Make sure Response.Write (either directly or indirectly) is never used to display user input.
Make sure sensitive data is not passed in query strings or form fields.
Make sure your security decisions do not rely on HTTP headers info.
Service tier.
In debug mode, break the code so that it throws an exception, to make sure it fails securely. Make sure you catch exceptions and log detailed messages but do not leak information to the client.
Ensure that if updating anything in the database you operate within a transaction.
Database tier.
Ensure that retrieval stored procs don't use SELECT * but always specify the list of columns explicitly.
Ensure that update/delete stored procs operate within a transaction (via ##TRANCOUNT, etc) and explicitly commit/rollback it.
Comments? Corrections? Missing steps?
Making it a community wiki, feel free to edit as much as you like.
To add to the list:
Black: DoS attacks - employ tinyget or similar to simulate DoS attacks, see what your app does.
Black: Canonicalization attacks. Mentioned a bit, may be special focus can be on a directory traversal attack in case of downloads.
White: Usage of cookies for the sensitive info? See cookies are not used for sensitive data and are not persisted locally over the intented interval.
Black: Sniff in the temp IE/XYZ folder for cookies.
Black: Again, use scripted tinyget or try manually to see if brute force password guess would work or if you app has smart delays/denials for a password guess attacks.
Black: Do any of the attacks and see if admin is notified automatically of the attack or it is only the attacker who knows about it.
"Make sure your security decisions do not rely on HTTP headers info" - http headers are used for ntml/kerberos authentication?
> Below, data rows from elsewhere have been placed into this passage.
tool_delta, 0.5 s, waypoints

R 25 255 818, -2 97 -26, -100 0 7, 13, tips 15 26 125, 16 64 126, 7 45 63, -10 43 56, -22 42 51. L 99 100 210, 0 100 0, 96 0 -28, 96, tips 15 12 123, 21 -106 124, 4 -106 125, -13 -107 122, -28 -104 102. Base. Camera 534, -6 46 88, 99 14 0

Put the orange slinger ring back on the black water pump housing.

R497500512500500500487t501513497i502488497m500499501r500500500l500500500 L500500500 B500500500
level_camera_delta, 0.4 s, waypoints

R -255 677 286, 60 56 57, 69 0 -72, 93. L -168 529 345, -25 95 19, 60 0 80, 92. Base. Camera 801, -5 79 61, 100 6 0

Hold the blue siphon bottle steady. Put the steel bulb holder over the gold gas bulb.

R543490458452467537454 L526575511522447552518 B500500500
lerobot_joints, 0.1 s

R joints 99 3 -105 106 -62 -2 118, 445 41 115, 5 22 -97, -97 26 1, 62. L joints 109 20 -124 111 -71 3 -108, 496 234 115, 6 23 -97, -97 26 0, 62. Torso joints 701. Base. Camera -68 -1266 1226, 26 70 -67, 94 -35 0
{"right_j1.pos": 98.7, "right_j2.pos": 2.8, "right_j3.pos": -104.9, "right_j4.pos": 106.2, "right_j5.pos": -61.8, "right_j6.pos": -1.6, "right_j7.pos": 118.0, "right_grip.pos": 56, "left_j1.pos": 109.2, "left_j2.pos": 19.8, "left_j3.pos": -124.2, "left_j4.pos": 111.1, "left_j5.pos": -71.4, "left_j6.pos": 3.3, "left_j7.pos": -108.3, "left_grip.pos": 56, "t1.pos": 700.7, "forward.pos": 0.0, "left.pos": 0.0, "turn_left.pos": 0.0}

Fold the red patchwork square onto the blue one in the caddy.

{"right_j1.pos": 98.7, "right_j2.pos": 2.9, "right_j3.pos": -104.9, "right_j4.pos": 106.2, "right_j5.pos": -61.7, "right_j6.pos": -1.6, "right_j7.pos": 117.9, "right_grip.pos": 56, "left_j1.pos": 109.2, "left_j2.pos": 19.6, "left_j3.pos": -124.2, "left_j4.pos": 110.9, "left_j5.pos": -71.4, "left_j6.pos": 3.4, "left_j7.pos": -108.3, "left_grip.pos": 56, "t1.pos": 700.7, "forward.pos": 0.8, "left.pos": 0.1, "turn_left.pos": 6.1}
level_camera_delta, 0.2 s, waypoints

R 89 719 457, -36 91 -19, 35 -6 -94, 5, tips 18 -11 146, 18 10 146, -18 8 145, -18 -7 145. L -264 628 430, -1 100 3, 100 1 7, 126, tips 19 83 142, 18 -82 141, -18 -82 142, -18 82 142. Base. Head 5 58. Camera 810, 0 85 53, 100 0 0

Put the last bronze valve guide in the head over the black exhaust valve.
May be just don't use them stupidly, don't invent or rely on referer, etc?
General: Employ a commercial black/white-box security scanner, can be expensive but can be hard to do security regression tests otherwise.
Sticking mostly to MVC-specific stuff:
In ASP.NET 4, understand <%: and MvcHtmlString.
Use HTML helpers when possible instead of raw HTML as it increases the chances you'll remember to encode (the helpers do it for you)
Analyze all uses of JsonRequestBehavior.AllowGet to ensure it cannot return an array.
Don't reinvent anything security-related. Use proven, maintained, off-the-shelf implementations.
Don't leak security information in robots.txt
User credentials are validated on each request, either GET or POST or other, to confirm the user authentication
Check user authorization (after checking authentication) for each sensitive operation
Watch out output caching, especially if you implement your own membership system
Make sure you don't blindly bind form data to your model by always using TryUpdateModel<T> over TryUpdateModel.